I’ve always known that, like high school, the average college career is four years. Some are longer and (somehow, someway) some are shorter. I wouldn’t learn the details of how and why an undergraduate academic career works the way it does until I actually started college, and then, it all made sense.
Like many people I’ve met throughout my college career, I have attended more than one school. Despite getting accepted to Montclair State, it did not have the title of being my first choice. Instead, on an admittedly questionable decision, I chose to go to a lesser-known, private school over 50 miles away by the name of Rider University (If you’ve never heard of it, it’s okay. If it hadn’t been for a good friend of mine who had already been attending for a year, I wouldn’t have either.)
My first year of college was… eventful, to say the least. In all aspects of my life, I learned something new, primarily, as lots of people like to point out, college is not like high school.
Fast forward to nearly ten months later with the unforgettable first year of college in the books. For personal reasons, which are probably never going to be revealed to anyone in their entirety, I decided the best path would be for me to leave Rider.
And that’s when things took an unexpected turn.
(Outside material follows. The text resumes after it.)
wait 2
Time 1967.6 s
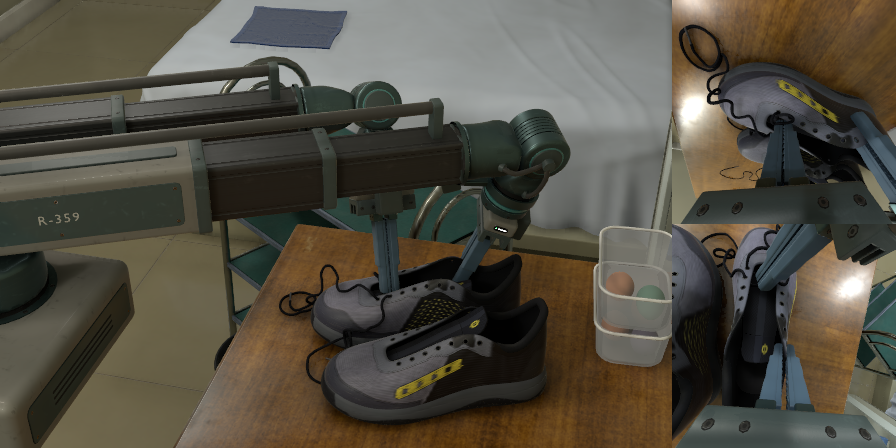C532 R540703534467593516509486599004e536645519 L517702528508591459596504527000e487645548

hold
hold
Essentially, I was at a loss. I fell off track and wasn’t 100 percent sure how to get back on it. Of course, transferring to another school was key. But by the time I had decided to leave Rider, the application deadlines for the schools I had my eye on had passed. As a result, I ended up taking a semester off.
In that time, I was anxiously awaiting transfer acceptance letters with little change of who they would be from. Montclair State ended up being the one that stuck and I was officially enrolled as a student for the spring semester of 2014, which began a nearly a week after my 20th birthday.
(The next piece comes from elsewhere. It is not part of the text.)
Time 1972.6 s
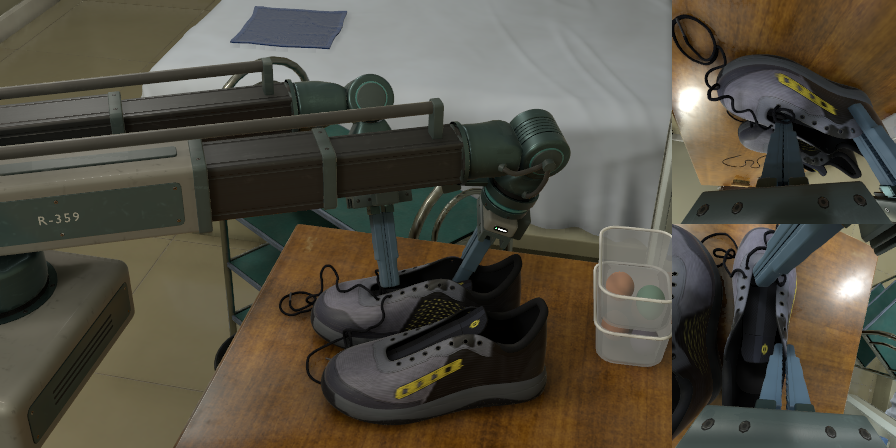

It was that fact, right there, that really freaked me out.
I would later learn that I wasn’t, but at the time, I felt SO behind. Although I shouldn’t have done so, I started comparing myself to my high school colleagues. The ones that had gone to some sort of university were by then settled, comfortable, and most importantly, halfway through their sophomore year of college. And here I was, feeling like I was starting from scratch in a lot of ways.
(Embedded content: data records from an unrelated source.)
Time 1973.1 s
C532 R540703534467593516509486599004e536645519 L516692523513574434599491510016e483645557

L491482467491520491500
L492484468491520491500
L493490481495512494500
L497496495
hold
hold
Even though I changed schools, the path to graduation is more or less the same. I read and reread the policies of course requirements for how it works at Montclair State so that I would get on track and graduate as quick as I can to not waste any more time.
I should mention here that not all 30 credits I had completed in my first year had transferred, so making those up in addition to the ones I didn’t do during my semester off, set back the time I would get my diploma by a year, making me a member of the Class of 2017.
As the title of this article states, I don’t feel bad about taking five years instead of the highly expected four. Delaying my college completion for its various reasons was, as I now see it, a very good choice. I never gave it much thought, but it would have been really difficult, although still possible, to catch up. But to do it for the sake of saying I finished “on time” didn’t make any sense.
I also don’t regret ever attending Rider, since one could argue that the reason for all this was because of my time there. As I said before, I learned a lot, some of which I could probably never have learned had I come straight to Montclair State after high school.
Everything that I felt and thought back when I first enrolled here is no more. I’ve grown to learn that there’s a really good chance I wouldn’t have gone through the things I did and met the people I met, had I not gone through this.
I may not have learned basic yet useful ASL. I might not have learned what anthropology is and how it works. I may not have even met my two best friends on campus because I wouldn’t have taken the class I met them in.
Most notably, I would not ever have written this and be so open about sharing my story.
Timing is EVERYTHING. And if the past half decade of my life hasn’t taught me that, I can’t think of anything else that ever will.